[GRASS-dev] GsoC2012: High level map interaction with python

Hi everyone!

I'm Pietro Zambelli a ph.D student of Trento University, I would like
to apply to the GSoC, my idea in short is: extend the python GRASS API
to make it more pythonic :-).

I would like to interact with region, raster and vector maps as
object, using and interacting with the map and the other GRASS
functionality in a more higher and abstract way.

For people used to `numpy` I would like to interact with the map with
the same simplicity that I interact with matrix using `numpy`.

For curious people, that want to understand my insane idea I add a new
page in the Wiki [0] to try to explain what I mean. I have used the
python doctest [1]: to give an brief idea of how we could interact
with the new python module, and in case of consensus, as the basis for
a test-driven development approach for the GSoC.

There are many aspect that could be improved and that must be
resolved, I try to highlight possible problems. But, of course, I need
some help to find out more and to understand if the idea, is or not,
good to contribute to the great GRASS software.
Please feel free to critique, add new examples, raise problems,
doubts, etcetera. In particular I would like to invite all developers
to check to find incoherence/inconsistency with the GRASS and/or
Python philosophy[2].

Any suggestions and criticism are more than welcome!

Pietro

[http://grass.osgeo.org/wiki/GRASS_SoC_Ideas_2012/High_level_map_interaction\]
[http://docs.python.org/library/doctest.html\]
[http://www.python.org/dev/peps/pep-0020/\]

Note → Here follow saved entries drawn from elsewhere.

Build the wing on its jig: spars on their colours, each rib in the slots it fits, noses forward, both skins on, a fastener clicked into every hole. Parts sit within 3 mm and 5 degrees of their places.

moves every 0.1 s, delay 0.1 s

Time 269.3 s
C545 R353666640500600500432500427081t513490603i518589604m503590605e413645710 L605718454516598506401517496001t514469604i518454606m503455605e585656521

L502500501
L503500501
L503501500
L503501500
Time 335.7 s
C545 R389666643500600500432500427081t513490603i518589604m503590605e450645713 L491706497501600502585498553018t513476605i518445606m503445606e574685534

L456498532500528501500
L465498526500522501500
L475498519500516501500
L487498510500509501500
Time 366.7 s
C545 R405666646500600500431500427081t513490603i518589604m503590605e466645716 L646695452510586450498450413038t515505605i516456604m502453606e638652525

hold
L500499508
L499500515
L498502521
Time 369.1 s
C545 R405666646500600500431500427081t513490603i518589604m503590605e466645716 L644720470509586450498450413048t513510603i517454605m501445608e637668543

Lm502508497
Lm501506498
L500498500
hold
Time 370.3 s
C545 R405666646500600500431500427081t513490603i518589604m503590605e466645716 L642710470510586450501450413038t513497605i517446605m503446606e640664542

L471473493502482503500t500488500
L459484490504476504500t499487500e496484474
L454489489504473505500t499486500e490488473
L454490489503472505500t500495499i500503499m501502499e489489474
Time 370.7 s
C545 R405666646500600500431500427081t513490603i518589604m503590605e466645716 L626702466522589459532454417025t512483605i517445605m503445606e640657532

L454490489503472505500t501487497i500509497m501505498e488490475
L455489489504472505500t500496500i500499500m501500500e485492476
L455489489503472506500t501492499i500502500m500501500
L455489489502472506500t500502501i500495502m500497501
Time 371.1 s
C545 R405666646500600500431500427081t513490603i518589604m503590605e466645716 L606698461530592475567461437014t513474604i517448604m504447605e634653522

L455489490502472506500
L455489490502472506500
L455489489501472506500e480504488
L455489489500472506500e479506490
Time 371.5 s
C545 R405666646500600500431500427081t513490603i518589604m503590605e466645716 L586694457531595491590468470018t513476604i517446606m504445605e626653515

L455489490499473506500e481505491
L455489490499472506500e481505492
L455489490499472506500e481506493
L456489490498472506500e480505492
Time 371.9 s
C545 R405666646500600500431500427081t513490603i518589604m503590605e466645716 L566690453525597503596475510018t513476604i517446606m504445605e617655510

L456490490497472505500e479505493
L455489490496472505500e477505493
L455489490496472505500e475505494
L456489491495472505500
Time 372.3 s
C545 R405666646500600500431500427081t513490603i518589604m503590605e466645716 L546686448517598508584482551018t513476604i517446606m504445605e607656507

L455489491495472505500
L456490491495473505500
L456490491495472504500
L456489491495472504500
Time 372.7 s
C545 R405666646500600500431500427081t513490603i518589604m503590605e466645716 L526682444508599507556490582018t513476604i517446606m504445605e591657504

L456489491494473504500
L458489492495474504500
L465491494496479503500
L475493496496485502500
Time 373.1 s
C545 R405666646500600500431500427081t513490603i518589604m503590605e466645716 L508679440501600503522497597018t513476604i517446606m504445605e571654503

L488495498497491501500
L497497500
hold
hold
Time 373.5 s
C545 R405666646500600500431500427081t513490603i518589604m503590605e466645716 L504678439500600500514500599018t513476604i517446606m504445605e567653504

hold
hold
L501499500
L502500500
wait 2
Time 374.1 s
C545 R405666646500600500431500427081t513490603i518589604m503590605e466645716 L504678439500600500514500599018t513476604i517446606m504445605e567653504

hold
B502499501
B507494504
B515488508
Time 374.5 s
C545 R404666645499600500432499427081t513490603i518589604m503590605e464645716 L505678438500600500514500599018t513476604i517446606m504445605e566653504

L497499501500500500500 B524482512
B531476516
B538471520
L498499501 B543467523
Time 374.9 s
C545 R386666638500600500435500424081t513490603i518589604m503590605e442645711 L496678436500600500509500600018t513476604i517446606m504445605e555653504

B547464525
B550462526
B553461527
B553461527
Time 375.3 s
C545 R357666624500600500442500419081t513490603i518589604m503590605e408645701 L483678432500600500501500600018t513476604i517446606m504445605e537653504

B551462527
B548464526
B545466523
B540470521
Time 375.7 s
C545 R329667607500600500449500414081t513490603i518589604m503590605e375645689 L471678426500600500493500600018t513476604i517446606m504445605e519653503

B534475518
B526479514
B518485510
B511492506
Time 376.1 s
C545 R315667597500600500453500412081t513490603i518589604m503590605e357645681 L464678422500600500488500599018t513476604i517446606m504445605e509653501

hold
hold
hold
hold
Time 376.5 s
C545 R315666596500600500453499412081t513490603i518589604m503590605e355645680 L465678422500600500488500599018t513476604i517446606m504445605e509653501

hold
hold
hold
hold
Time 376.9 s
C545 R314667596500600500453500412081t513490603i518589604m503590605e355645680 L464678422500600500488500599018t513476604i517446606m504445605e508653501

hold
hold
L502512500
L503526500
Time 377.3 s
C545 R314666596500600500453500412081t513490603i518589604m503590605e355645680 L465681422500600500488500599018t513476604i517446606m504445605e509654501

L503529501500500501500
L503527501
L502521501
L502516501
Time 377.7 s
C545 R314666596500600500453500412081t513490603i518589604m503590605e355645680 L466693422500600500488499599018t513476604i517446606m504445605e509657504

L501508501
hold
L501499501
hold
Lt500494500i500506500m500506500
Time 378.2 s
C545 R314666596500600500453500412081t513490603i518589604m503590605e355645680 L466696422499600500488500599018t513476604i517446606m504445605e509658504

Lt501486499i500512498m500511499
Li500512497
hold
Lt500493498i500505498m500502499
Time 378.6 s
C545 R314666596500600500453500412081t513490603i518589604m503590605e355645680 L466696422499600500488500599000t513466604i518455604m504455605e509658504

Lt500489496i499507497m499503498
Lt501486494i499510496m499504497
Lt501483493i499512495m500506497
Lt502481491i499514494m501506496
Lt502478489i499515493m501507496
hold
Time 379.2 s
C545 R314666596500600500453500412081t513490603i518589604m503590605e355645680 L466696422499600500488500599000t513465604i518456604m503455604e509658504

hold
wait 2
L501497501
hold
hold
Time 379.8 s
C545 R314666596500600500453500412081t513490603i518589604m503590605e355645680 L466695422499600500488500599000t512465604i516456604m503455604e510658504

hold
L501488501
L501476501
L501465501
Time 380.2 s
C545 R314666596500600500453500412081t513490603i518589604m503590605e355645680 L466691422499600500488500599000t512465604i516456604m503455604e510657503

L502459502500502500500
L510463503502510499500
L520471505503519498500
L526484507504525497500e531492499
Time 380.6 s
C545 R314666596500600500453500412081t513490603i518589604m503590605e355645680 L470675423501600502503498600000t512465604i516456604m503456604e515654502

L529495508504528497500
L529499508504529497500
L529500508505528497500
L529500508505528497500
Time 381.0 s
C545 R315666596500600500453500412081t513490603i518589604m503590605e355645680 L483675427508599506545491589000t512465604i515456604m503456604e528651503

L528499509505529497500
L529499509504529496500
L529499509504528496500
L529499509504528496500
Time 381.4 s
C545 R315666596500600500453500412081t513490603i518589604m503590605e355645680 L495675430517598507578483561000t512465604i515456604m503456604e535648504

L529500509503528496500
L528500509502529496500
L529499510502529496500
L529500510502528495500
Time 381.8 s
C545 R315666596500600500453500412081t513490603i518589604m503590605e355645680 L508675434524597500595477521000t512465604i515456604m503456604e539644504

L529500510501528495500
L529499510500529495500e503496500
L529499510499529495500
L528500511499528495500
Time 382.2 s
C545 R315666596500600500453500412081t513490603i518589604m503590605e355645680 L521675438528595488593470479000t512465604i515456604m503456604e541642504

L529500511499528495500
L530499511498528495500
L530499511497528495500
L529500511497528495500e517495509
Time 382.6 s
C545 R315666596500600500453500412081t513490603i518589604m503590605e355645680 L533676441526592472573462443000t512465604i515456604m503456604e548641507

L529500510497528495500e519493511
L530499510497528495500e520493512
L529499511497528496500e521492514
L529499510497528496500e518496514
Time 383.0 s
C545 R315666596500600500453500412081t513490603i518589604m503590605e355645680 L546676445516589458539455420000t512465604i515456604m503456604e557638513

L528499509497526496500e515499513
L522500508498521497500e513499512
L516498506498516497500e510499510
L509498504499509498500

2012/4/1 Pietro <peter.zamb@gmail.com>:

Hi everyone!

Ciao Pietro

Any suggestions and criticism are more than welcome!

I like the idea, I have no suggestions or criticism about your proposal.
I could be the co-mentor or the mentor, if anyone with more
experiences propose his self us mentor. I don't know very well ctypes
but I can study it

Pietro

--
ciao
Luca

http://gis.cri.fmach.it/delucchi/
www.lucadelu.org

On Sun, Apr 1, 2012 at 12:16 AM, Pietro <peter.zamb@gmail.com> wrote:

Hi everyone!

I'm Pietro Zambelli a ph.D student of Trento University, I would like
to apply to the GSoC, my idea in short is: extend the python GRASS API
to make it more pythonic :-).

I would like to interact with region, raster and vector maps as
object, using and interacting with the map and the other GRASS
functionality in a more higher and abstract way.

For people used to `numpy` I would like to interact with the map with
the same simplicity that I interact with matrix using `numpy`.

For curious people, that want to understand my insane idea I add a new
page in the Wiki [0] to try to explain what I mean. I have used the
python doctest [1]: to give an brief idea of how we could interact
with the new python module, and in case of consensus, as the basis for
a test-driven development approach for the GSoC.

There are many aspect that could be improved and that must be
resolved, I try to highlight possible problems. But, of course, I need
some help to find out more and to understand if the idea, is or not,
good to contribute to the great GRASS software.
Please feel free to critique, add new examples, raise problems,
doubts, etcetera. In particular I would like to invite all developers
to check to find incoherence/inconsistency with the GRASS and/or
Python philosophy[2].

Any suggestions and criticism are more than welcome!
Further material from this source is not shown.